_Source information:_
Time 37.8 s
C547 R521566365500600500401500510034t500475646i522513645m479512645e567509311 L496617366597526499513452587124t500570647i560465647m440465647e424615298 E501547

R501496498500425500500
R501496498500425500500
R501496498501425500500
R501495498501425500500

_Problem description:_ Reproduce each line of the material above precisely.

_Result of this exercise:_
Time 37.8 s
C547 R521566365500600500401500510034t500475646i522513645m479512645e567509311 L496617366597526499513452587124t500570647i560465647m440465647e424615298 E501547

R501496498500425500500
R501496498500425500500
R501496498501425500500
R501495498501425500500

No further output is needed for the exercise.